Sometimes we can be the script writer for our own disaster movie. Our fears, worries, obsessions all are generations of energy in our bodily systems, radiating out from our brain. These energies circle around our energetic aura, which is the sealed bubble in which we live. Over time, the energies that occupy that bubble, that are generated and produced by us, can have an effect on cellular formation and genetic replication. As it has been said, we become what we think about. (At the end of this post there are instructions and a link to download this recording to your computer.)
Jeane: Well, since I’ve had this bad cough it’s interfered with my being able to really go deeply in meditation. And it seems to have disrupted my dreaming a little bit, too.
And all I remember of my dream last night is it felt like, because I’d watched some disaster movie, then my dream was about a disaster where there were shifts in the earth. And I’d been called to become part of a group that was going to work, we’d go sit in a circle, and we’d be consulting about what we’re going to do to help with the changes during the disaster.

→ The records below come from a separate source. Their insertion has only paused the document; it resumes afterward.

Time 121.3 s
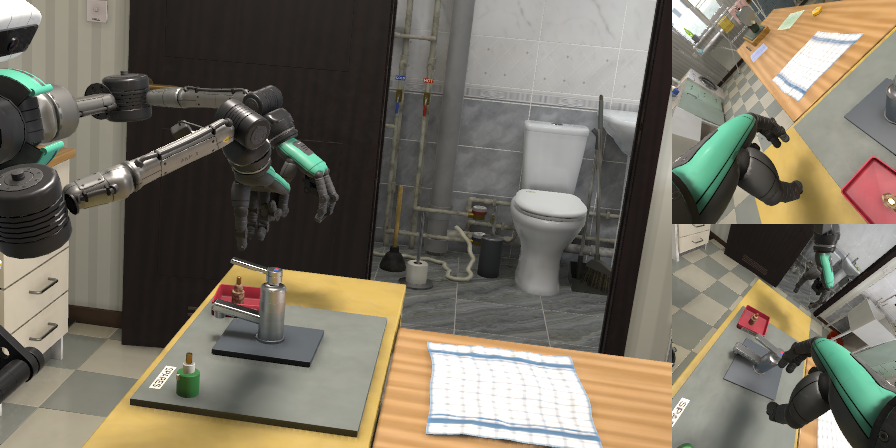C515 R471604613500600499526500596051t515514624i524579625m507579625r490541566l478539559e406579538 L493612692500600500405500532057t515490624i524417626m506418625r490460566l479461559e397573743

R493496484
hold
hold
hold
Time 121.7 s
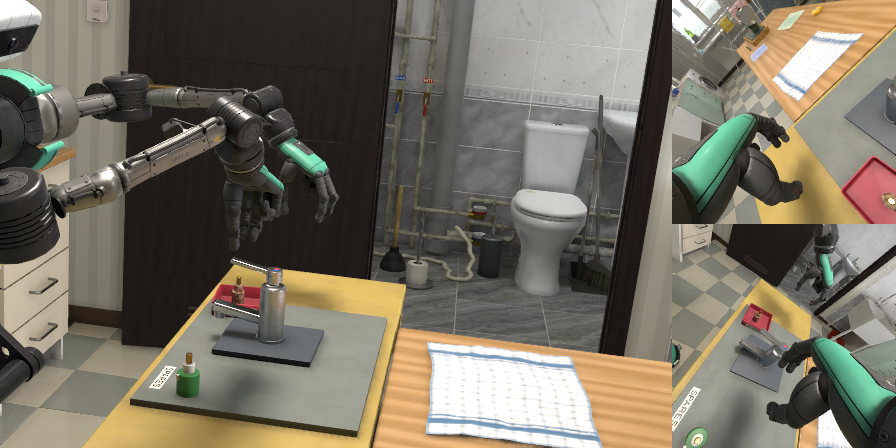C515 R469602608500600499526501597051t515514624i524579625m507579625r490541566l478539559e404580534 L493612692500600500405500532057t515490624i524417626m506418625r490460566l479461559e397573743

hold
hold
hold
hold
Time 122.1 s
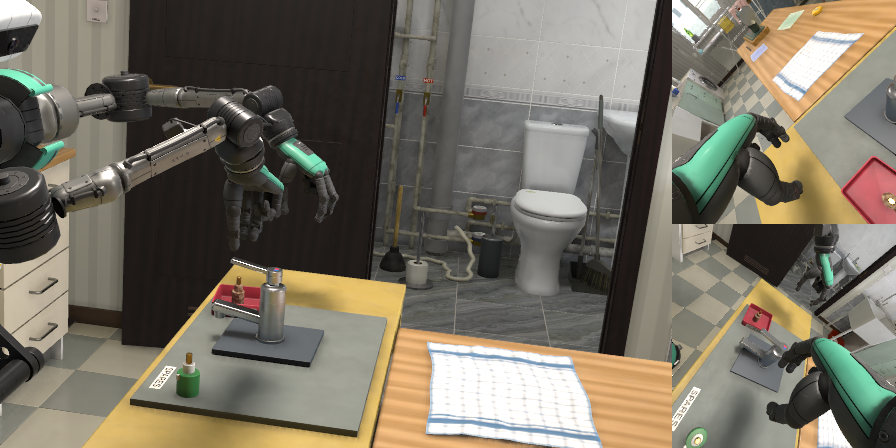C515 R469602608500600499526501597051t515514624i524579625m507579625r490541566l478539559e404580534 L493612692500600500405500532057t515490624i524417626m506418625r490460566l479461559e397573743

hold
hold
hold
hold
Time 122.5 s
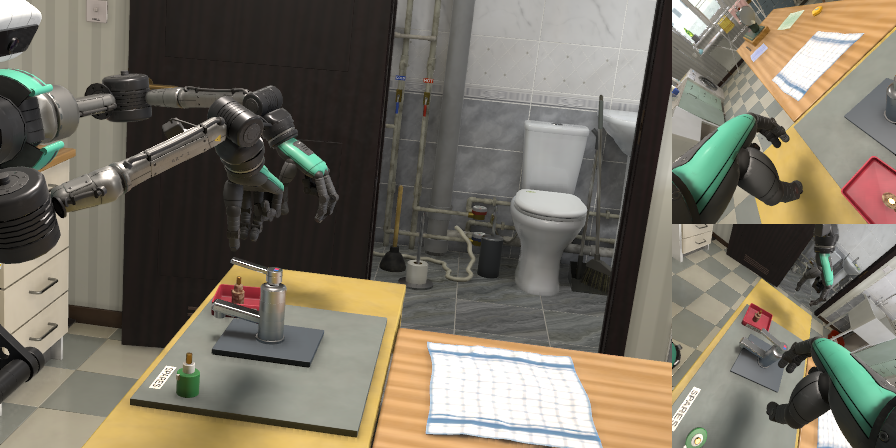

So I’ve gone to this building, I note that one of the people that’s supposed to be there hasn’t arrived for the meeting. There’s a sheriff at the meeting; there’s other types of officials. I notice that someone is pleased that I actually know the name of someone who isn’t there – he’s the son of someone I knew in high school that is going to participate because he’s part of the local community. So even though he’s not there, I seem to know his name. And I’m still trying to figure out what people’s roles are, so I’m being a little quieter.
But I’m also realizing that there’s some disagreement, or maybe what I’d call lack of awareness, among people about like, during a disaster, that there’s going to be movements of the earth that disrupt people being able to communicate with each other. And some people think that’s minimal and are ignoring it and not planning for it. And other people seem to have some awareness of it, but they think it’s going to be more controlled or manageable, like it is in the movies.
And I’m kind of sitting there and thinking, you know, they just really have no idea because that will be a major disruption to even being able to meet. And I seem to want to go out and explore that a little; I want to actually go out and look and see how much disruption there is to the travel and communication with whatever disaster is going on. And that’s the main dream.
John: It’s like a type of flickering back and forth, too, only in this particular instance it’s kind of like you’re carrying some sort of answer, or question, rather, a question in terms of this or that.
I can’t help but octave and wonder what it would be like if your sense of looking at what’s going on here was such that you couldn’t really make any significant identification. So, in other words, you’re still trying to identify and rationalize in something, but what if you can’t make any strong identifications of this having some sort of significance in terms of what something is going to be like, or whatever?
What would that be like? Would you suddenly then be able to let go of a certain way that something is intensified in terms of having to unfold? And, by letting go, would you thus be able to take on a greater overallness, or wholeness to things, as opposed to the commotion of stuff that’s going on, the antics of stuff that’s going on?
So it looks like you’re playing on some sort of margin of which, you might say, you have the question, and then you have the 60%-70% margin of whatever it is, that’s propounded out there for you to be looking at in terms of paying attention to. And another way of saying it is that I can’t help but wonder how you would ponder this if it was flipped the other way? And that what’s going on out here is like 40%. And what’s going on inside it’s like 60% or 70%. And that you realize that attention, too much dwelling on stuff out here goes nowhere. If anything, it tears something down. It helps to perpetuate a fabrication of something that isn’t properly balanced or correlated to what is simple on the inside, which is just the stillness, just a real interesting quietness.
But the word stillness doesn’t quite catch it. It’s a peacefulness. And the peacefulness doesn’t quite catch it because what it really kind of is, it’s as if what’s going on in the outer is some aspect of something that has gotten detoured, or lost, that’s broken away from the whole, that’s gotten misaligned.
And so it’s like a disease in the body’s soul, and that it has a way of being infected and staying infected, and infecting at the same time, but this is only so when the attention is placed upon the disease. If you took the attention off of the disease, everything goes into kind of a very soothing state. The disease is a manufactured fabrication of a tone, or a mood, in which something is scrambling to get its act back together or something.
And so as long as one’s attention has to be so much so in terms of the outer and what is going on in its whiplashing this way, and that way, and that predominates, then, how do you keep from always contending with some sort of fidgetation game? Because if you’re kind of coming out of some other deeper place in which none of that exists, this all seems very strange.
And it seems very surreal. It only seems to be possible when you imagine it to be so. And we imagine it to be so with our kind of neurotic mannerisms or whatever that we buy into, so much of the time, that it’s the other that is strange to us, it’s the other than is foreign to us. And that this seems quite common to us.
We’re meant to be connected to this other, and to bring this other in, and through, in terms of what is real, and we’re not doing it because we’re caught up in this deviation.